Спал и вдруг проснулся. И сразу почему-то вспыхнули в сознании слегка измененные начальные слова милой старой песенки: "Тогда мы были молодые и чушь прекрасную несли..." Тут же за минут десять-пятнадцать в воображении, или в фантазии, сложилась новая книга, вся - от первых глав-эпизодов до финала, впрочем, финал возник в уме часа через четыре, когда я уже не спал, а возвращался из магазина домой.
Сначала решил всё это прогнать из головы, потому как задумано было совсем иное сочинение, даже по сути персонажей иное. Я даже кое-кому уже объявил - анонсировал: "Напишу книгу, где героями-персонажами будут не люди, а машины и механизмы!" Задумано это было всерьез, и задумка остается, дай бог жизни еще достаточно. Но сейчас захотелось рассказать о самом, наверное, сложном и опасном морском рейсе. И проходил он на заре моей морской карьеры - после окончания III курса Высшего Мореходного училища в Ленинграде.

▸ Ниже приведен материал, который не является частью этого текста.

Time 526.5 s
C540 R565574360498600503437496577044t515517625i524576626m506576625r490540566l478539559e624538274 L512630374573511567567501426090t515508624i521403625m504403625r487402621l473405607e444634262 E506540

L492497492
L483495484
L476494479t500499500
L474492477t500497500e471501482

"Нам рано жить воспоминаниями..." - была когда-то и такая песенка, из которой запомнил лишь одну, но важную строчку. В старости ведь поддерживаешь более или менее нормальную жизнь именно воспоминаниями. Да - я еще в юности заметил интересную особенность памяти: плохое, тяжкое как-то если и не уходит, но не кажется таким неприятным, как положительные явления или события.
А потянула сюда, на эти страницы, видимо, многолетняя работа в качестве "литературного дядьки-учителя". Несколько бывалых и достойных капитанов-пенсионеров решили податься в писатели. И не зря. Среди "кандидатов" в творящие обнаружилось совсем немало вполне достойных.

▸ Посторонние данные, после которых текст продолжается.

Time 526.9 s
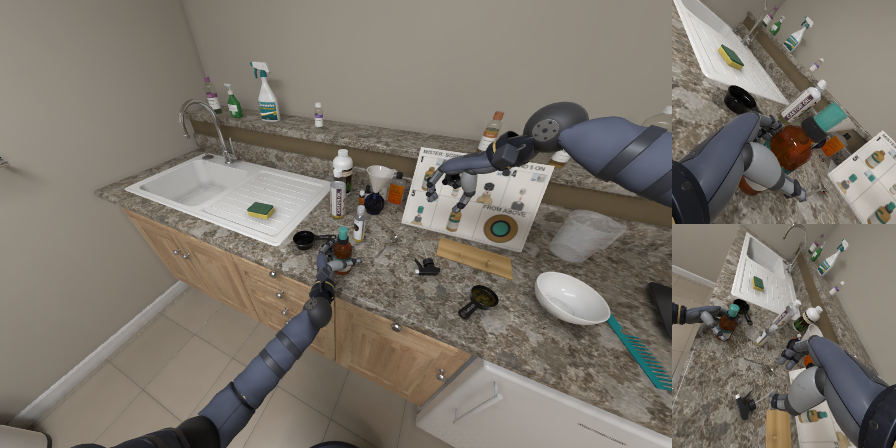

Впрочем, то, о чем собираюсь рассказать, вовсе не дает мне право называть себя писателем, то есть сочинителем того, чего не было в действительности, но чему верят читатели.Ибо фактически собрался настукать на своем капризном КОМПе документальное повествование о том, как мы, румяные и двадцатилетние, прошли по маршруту, который пытались освоить десятки опытнейших и умелых капитанов и матросов за сотни лет до нас. Да и участвовали в том походе мы в качестве простых матросов 1 класса. Оценка поначалу все же была завышена, многого мы еще не умели и постигали "на ходу".
Предыстория с Апостолом
Сначала кратко расскажу о том, что случилось во время, когда мы должны были оморячиваться после 2-го курса. Предыстория такая. Морская плавательная практика после 1 курса получилась неплохой: из Архангельска после короткого рейса в Кандалакшу пошли на учебном судне "Каховский" аж на Новую Землю. Про это плавание я уже писал. А вот практика после 2 курса фактически провалилась: простояли месяц на паруснике "Сириус" на набережной лейтенанта Шмидта напротив Горного института. Чего-то там начальники наши не договорились.

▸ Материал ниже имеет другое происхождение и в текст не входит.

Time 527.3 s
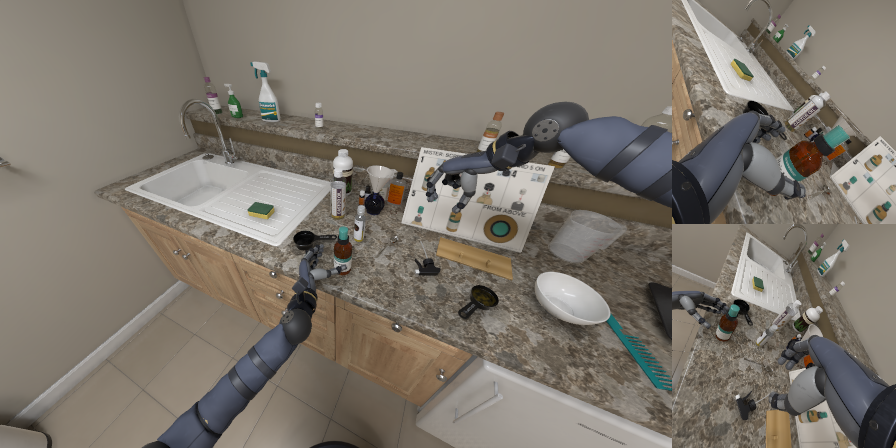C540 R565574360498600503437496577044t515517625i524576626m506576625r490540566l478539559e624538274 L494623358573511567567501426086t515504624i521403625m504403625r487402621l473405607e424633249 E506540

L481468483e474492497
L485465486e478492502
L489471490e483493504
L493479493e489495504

Там и произошла забавная история с начальником, имевшим именно историческую фамилию - Муравьев-Апостол. Был ли он потомком повешенного декабриста - не знаю.
Так вот он в училище лаборант, а на "Сириусе" - старпом, в субботу перед увольнением вышел на палубу и объявил "Общий сбор: всем курсантам выйти на главную палубу в рабочем обмундировании!"
Мы сразу сообразили, что старпом в усмерть пьян. Дальнейшие его приказания подтвердили этот вывод. Четким голосом, не качаясь и не запинаясь, что доказывало привычность подобного состояния, он отдал команду: "С левого борта на правый через марсы и фор-салинг - марш!" На баркентине мы провели лишь одни сутки и, естественно, опыта движения по мачтам не имели, точнее, помнили теоретические объяснения: "Хвататься надо за боковые вертикальные канаты - ванты, а на балясины - круглые деревянные перекладины ставить середину ступни!"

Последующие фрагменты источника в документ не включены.